WHAT MAKES RAISING A BOY, SO SPECIAL TO ME

What makes raising a boy special to me?

When I look out on the world, I see that there’s so much pushing and pulling, with the young males in our communities. Some not knowing where to go, some being pulled back into places they are unable to control and some thriving, yet they are not recognised. It does fill my heart with so much compassion, when I see what they have to go through. There are young men, who do not have anyone to turn to and young kids being stripped of their innocence and it’s so sad, to know that this world may not always be the best it can be.

So when I look at my son, I am always swept away and I am consumed with so many emotions. From the moment, I knew he was growing inside of me, I knew that I had to do everything in my power to keep him safe and now that he is here, all I think about; is keeping him as safe, as happy, as loved and as cared for, as I possibly can, without taking away his independency and personality. That’s all we want right, to keep our kids safe, to show them the right way of life, without taking away who they are?

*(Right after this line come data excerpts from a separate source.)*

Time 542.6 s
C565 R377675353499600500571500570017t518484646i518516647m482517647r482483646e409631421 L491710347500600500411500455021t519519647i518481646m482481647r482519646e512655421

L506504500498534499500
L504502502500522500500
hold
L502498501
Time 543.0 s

I know that I am not able, to be by his side each and every moment, but in my presence; he is my priority, he is my main focus, because he is my world and the life I never knew I needed. I know that when I am with him, the advice and the way I speak to him should be constructive and not degrading. Whether we realise it or not, what we speak into our children's lives will affect how they grow mentally.

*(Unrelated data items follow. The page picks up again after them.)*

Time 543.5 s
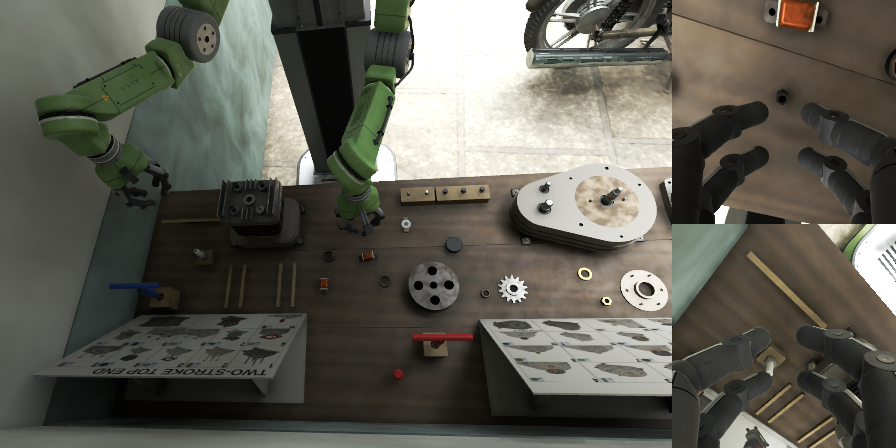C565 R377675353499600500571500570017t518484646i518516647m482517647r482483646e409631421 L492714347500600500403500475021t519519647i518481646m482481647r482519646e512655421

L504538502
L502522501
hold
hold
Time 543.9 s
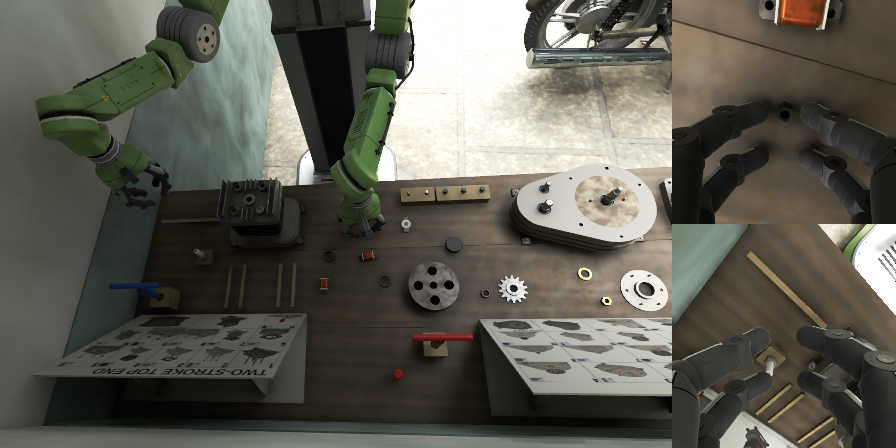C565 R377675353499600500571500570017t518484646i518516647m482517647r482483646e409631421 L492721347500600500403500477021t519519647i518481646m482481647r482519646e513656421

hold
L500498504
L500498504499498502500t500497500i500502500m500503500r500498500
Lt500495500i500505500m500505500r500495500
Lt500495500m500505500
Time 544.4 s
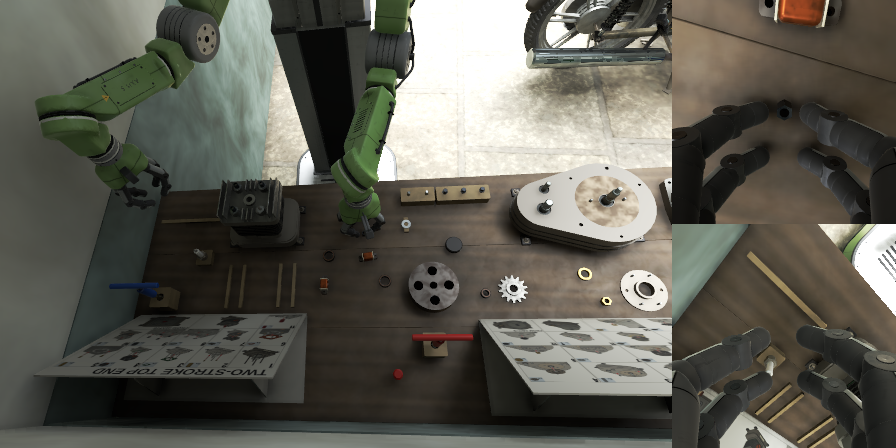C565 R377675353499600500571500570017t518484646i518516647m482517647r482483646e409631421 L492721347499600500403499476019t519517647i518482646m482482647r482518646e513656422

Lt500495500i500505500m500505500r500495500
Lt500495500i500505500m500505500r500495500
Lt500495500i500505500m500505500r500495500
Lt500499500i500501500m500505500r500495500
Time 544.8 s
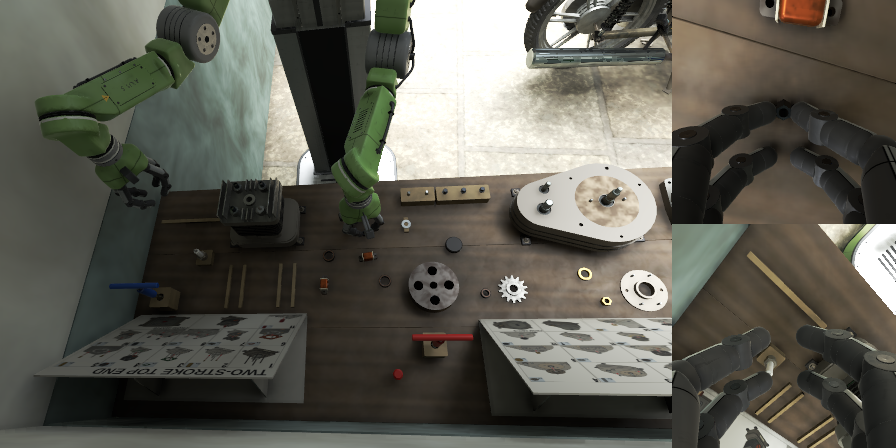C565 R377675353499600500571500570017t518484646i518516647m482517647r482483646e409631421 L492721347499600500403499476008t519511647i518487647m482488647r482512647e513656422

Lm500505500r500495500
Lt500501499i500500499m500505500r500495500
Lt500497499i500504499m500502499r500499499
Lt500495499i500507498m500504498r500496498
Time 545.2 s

Think about a time when you were young and an adult put you down. It is not a nice feeling is it? So we need to be the ones to break that generational difference.

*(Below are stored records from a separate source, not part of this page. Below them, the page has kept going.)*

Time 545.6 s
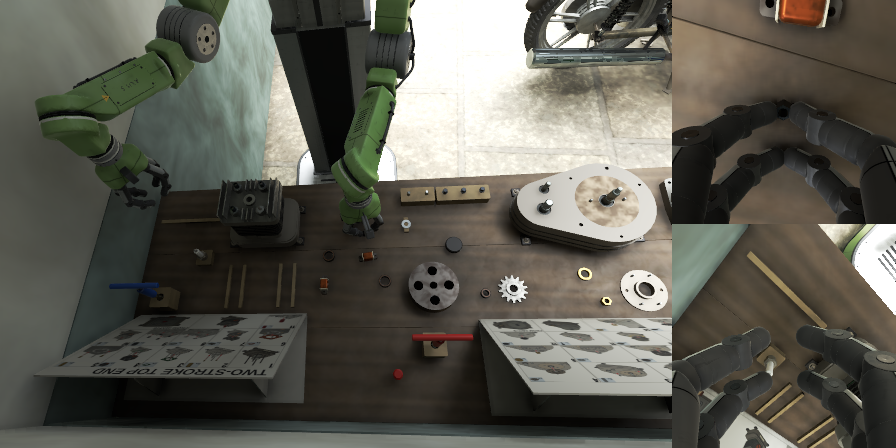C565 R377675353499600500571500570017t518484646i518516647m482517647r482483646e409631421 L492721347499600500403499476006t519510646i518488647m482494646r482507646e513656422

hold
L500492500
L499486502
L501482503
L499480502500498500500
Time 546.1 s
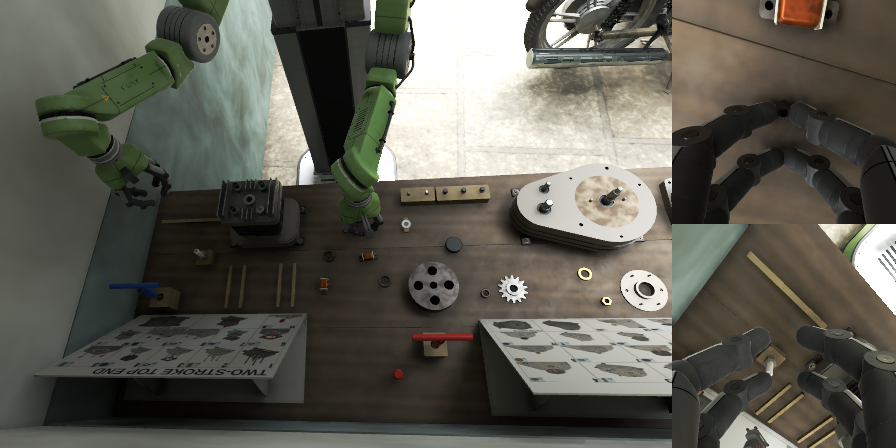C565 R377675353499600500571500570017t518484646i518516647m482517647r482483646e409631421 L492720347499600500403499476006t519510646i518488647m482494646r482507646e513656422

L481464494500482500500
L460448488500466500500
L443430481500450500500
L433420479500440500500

When I am with him, it’s important to give him the following;

1. Quality Time

Spending time with our child/children is so important. Not only do we get to understand who they are, but they also get an understanding of who we are. Not just as parents, but also as individuals, because there is that connection on a deeper level. So when I have that quality time with my son, I want him to get to know me, not just as mummy but also as someone who had a life before he came, but very much cares, adores and loves him, like no other.

2. Attention

Attention is such a powerful tool in a relationship and especially with a child, because it is the act of understanding one another’s request of communication. It shows him, that I am taking an interest and taking into consideration the things that he is doing and saying and then respond in a wholehearted way. When he sees I am focused on him, he will feel more appreciated and know that he is being heard, not just listened to, because those are two different things, whether we realise that or not.

3. Security

The outside world is full of so many distractions and influences, but the most important thing I can do as a Mother; is to let my son know that the place that he sleeps in and wakes up in is safe. That he is surrounded by love and parents who want the best for him and who are trying their best to provide him the security and the stability that he needs. This form comes through emotional support, spiritual healing, mental awareness and physical understanding. With every aspect, the feeling of security is understood and met.

4. Affection

Affection! My four year old think he’s too grown for affection. Excuse me, I don’t think so! Every opportunity I get, I am reaching for my kisses and my hugs. No matter how hard he pulls away, because I want him to know that affection means;

• That because he’s a boy, he shouldn’t be allowed to show his feelings or hide from affection

So when I’m holding his hands, or rushing for a kiss or saying I love you! It’s because I mean it and it’s because I want him to feel free to express his emotions and communicate that with me (not like he’s afraid to ha!) But I want him to feel encouraged in regards to his purpose in life, his identity, his role and to understand who he is surrounded by. Affection is the gateway to a healthy development and relationship. Of course, I understand, that if he really doesn’t want hugs or kisses (especially when he’s with his friends) I respect that also!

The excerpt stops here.